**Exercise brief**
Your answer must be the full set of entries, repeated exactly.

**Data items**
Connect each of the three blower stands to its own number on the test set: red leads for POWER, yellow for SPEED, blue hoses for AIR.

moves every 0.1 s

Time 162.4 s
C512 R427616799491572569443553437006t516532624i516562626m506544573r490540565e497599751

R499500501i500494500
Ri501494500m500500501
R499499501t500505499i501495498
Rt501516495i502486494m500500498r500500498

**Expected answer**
Connect each of the three blower stands to its own number on the test set: red leads for POWER, yellow for SPEED, blue hoses for AIR.

moves every 0.1 s

Time 162.4 s
C512 R427616799491572569443553437006t516532624i516562626m506544573r490540565e497599751

R499500501i500494500
Ri501494500m500500501
R499499501t500505499i501495498
Rt501516495i502486494m500500498r500500498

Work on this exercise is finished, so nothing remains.